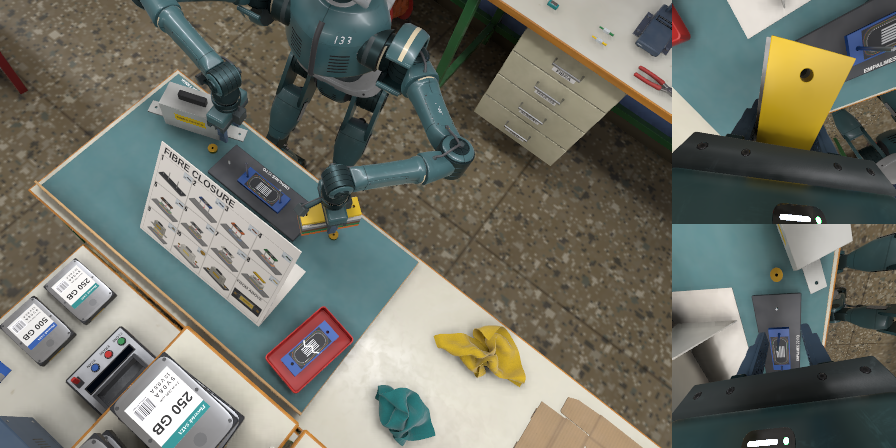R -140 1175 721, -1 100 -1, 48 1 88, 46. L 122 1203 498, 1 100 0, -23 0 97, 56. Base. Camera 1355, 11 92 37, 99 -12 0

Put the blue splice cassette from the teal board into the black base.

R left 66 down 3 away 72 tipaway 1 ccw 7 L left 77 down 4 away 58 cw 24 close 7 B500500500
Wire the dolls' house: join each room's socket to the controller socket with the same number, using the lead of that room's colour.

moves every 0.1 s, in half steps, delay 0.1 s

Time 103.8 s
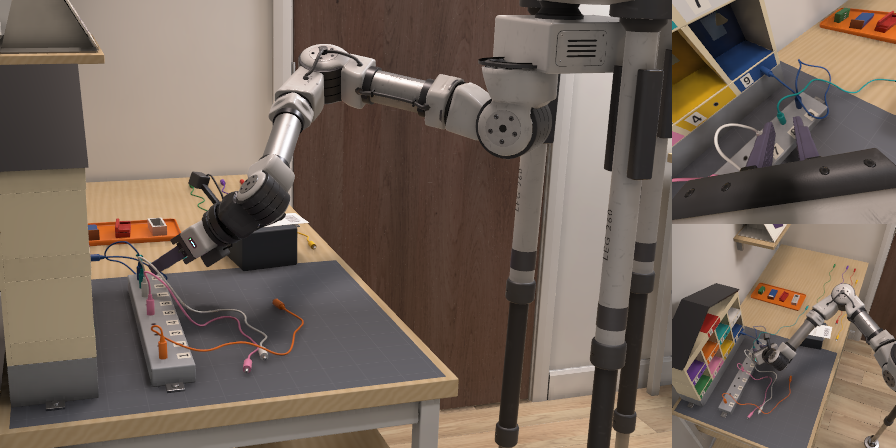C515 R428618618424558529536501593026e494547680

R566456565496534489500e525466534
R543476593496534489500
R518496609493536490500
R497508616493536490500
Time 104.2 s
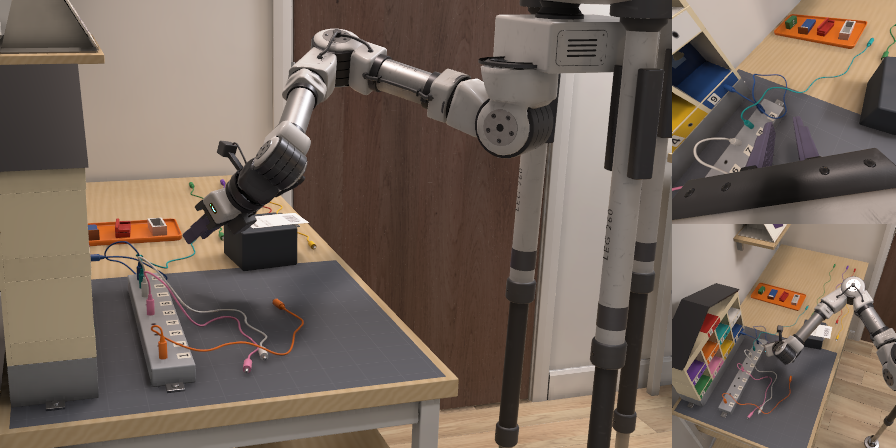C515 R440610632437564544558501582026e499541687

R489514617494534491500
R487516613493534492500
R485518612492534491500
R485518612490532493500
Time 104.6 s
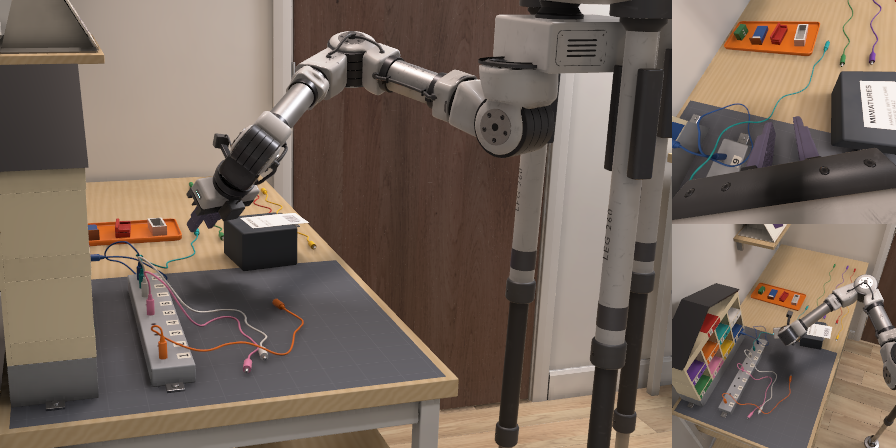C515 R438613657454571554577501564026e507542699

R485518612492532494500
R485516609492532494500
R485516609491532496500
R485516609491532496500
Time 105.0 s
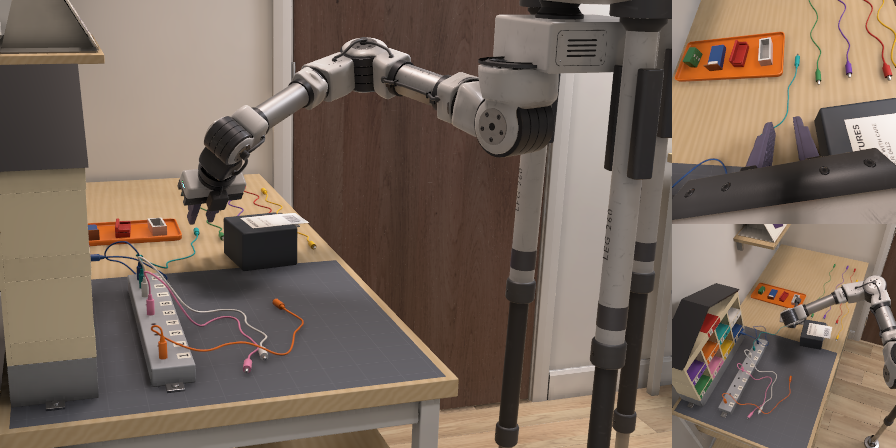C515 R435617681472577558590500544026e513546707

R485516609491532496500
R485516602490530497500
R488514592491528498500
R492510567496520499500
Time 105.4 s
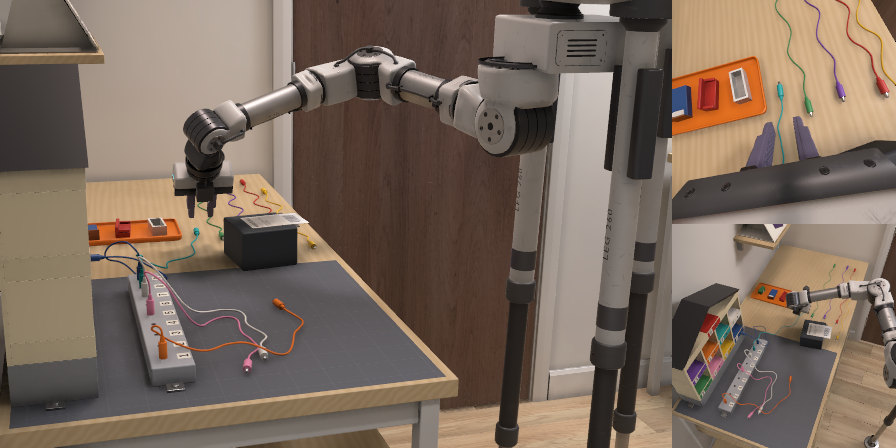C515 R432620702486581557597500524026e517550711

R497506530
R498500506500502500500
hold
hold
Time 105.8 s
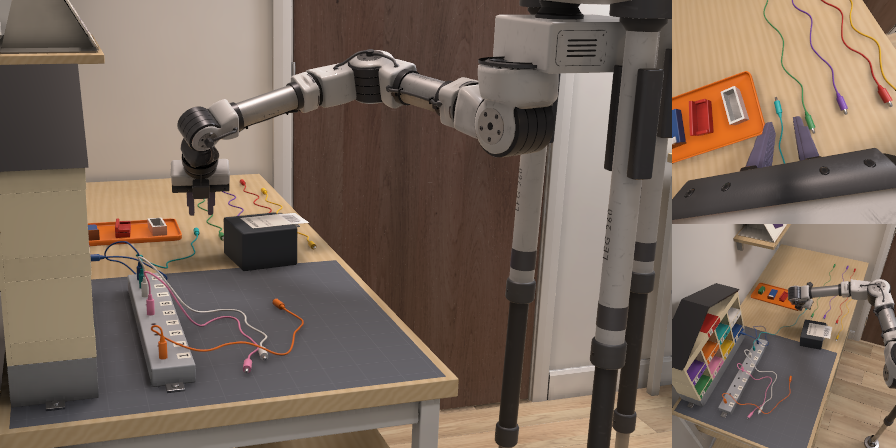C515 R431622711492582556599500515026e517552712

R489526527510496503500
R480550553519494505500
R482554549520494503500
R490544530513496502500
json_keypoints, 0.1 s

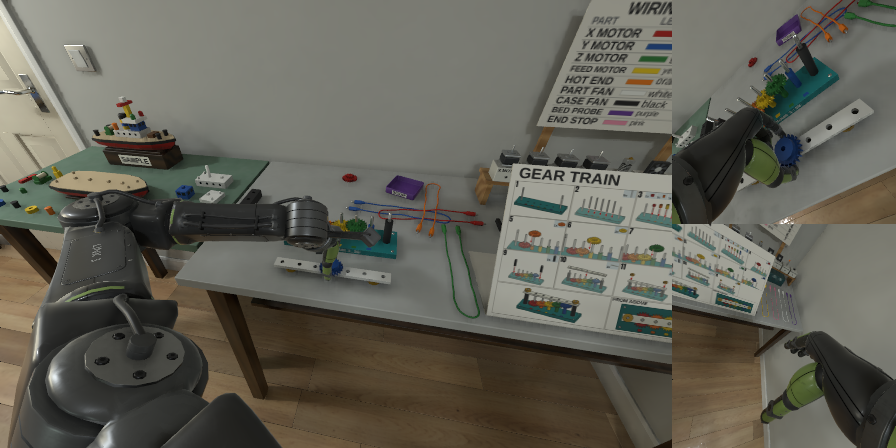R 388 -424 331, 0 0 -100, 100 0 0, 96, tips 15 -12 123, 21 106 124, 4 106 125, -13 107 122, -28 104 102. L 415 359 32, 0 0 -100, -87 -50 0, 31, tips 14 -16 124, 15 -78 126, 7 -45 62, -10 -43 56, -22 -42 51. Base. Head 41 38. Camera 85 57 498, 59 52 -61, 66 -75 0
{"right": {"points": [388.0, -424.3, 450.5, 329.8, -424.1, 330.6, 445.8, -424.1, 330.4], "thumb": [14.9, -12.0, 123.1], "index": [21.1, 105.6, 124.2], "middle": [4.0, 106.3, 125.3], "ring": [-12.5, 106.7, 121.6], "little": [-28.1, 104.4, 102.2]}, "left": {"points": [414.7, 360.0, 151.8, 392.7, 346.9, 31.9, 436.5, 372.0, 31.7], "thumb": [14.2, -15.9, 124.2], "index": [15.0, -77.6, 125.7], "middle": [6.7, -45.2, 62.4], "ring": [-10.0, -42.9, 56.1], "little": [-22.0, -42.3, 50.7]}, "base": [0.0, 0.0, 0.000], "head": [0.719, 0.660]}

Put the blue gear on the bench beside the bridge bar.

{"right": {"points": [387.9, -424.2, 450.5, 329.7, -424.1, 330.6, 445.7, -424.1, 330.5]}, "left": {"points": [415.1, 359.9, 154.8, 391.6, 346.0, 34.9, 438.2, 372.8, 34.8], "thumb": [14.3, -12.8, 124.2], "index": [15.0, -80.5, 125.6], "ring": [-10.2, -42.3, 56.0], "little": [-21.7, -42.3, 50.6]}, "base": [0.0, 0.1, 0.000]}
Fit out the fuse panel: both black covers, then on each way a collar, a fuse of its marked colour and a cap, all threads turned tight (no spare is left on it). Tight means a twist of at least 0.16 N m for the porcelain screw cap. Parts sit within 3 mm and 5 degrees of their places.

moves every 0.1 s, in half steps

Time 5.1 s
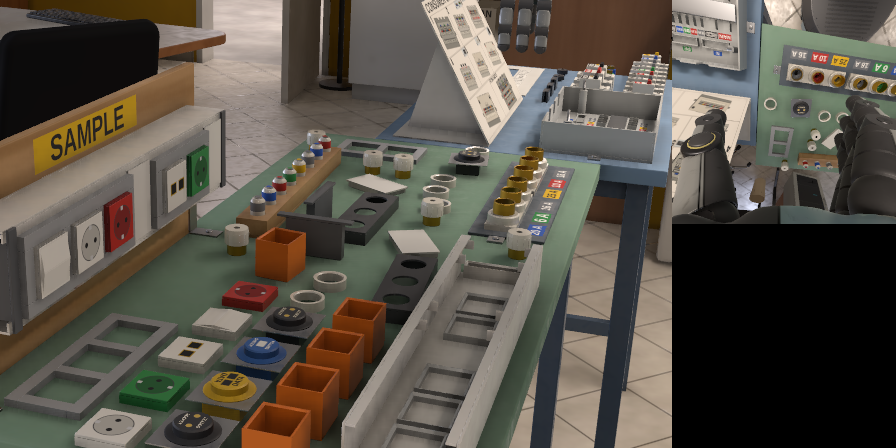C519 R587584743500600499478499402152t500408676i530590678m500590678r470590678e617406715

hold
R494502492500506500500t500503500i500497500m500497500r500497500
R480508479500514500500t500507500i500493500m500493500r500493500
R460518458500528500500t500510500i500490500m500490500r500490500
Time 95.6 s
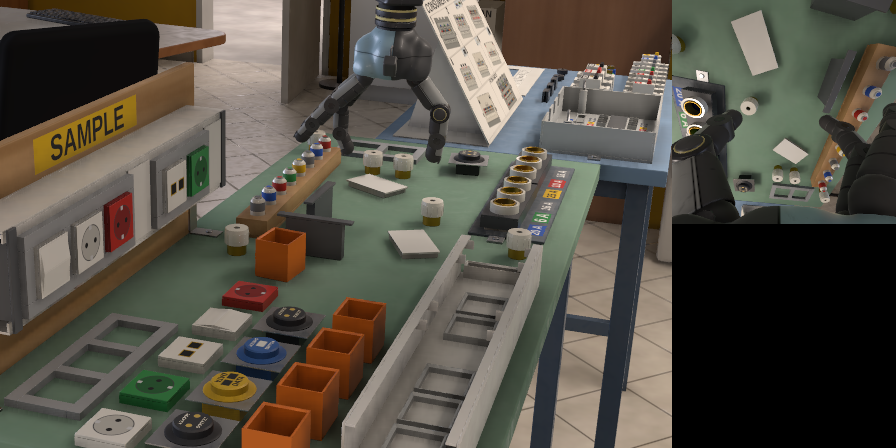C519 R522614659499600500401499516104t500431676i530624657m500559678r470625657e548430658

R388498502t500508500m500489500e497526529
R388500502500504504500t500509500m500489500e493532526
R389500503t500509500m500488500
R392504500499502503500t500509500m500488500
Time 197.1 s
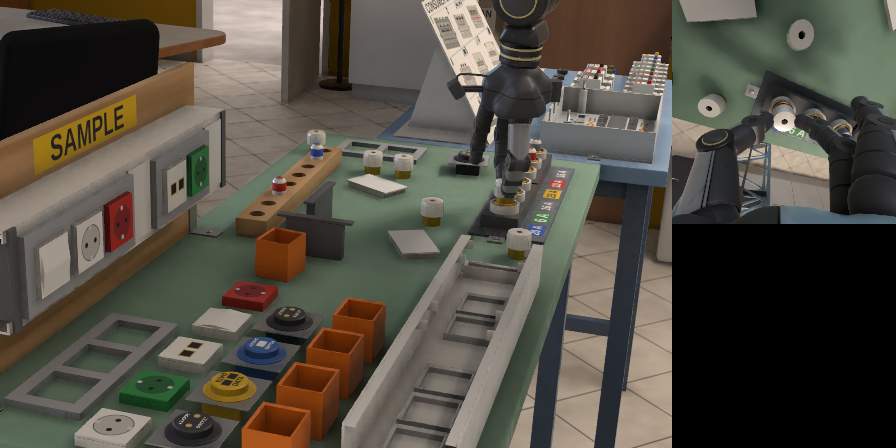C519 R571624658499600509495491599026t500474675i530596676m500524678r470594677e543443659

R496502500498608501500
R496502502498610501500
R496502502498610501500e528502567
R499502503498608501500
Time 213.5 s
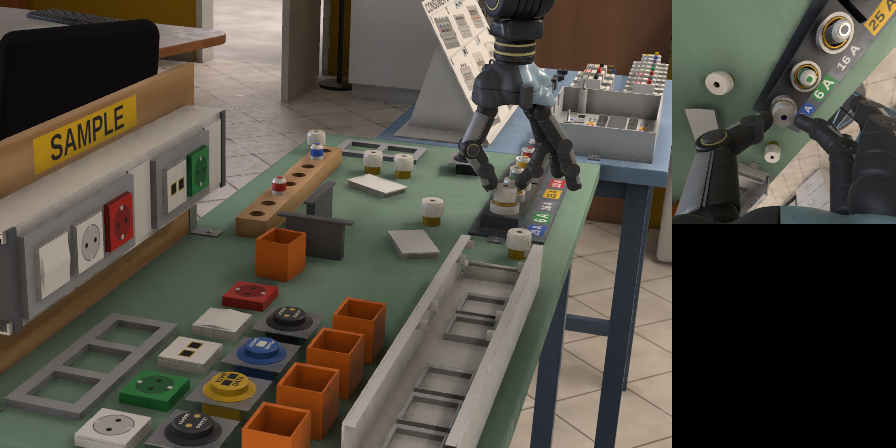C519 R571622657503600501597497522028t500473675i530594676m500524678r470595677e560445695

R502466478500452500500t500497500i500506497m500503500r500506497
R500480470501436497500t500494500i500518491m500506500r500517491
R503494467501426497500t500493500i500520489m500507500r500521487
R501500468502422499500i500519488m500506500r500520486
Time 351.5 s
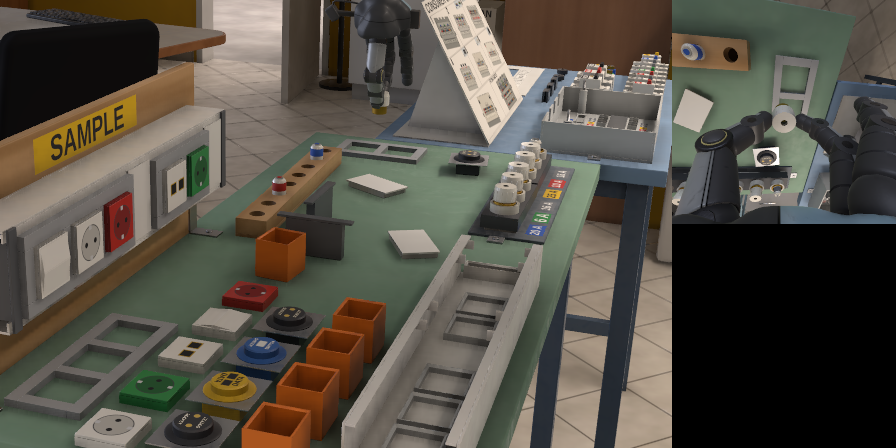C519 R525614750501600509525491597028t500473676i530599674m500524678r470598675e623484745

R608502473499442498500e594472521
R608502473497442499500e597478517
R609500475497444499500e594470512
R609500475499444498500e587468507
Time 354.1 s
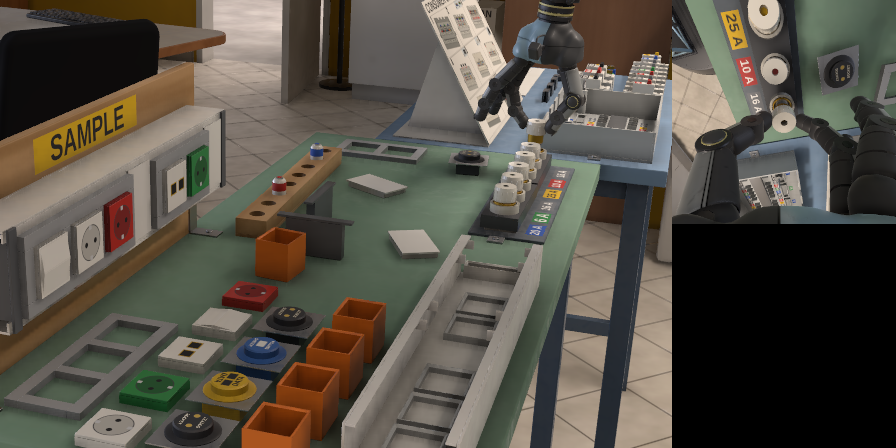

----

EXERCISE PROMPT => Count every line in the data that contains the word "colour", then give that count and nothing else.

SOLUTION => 2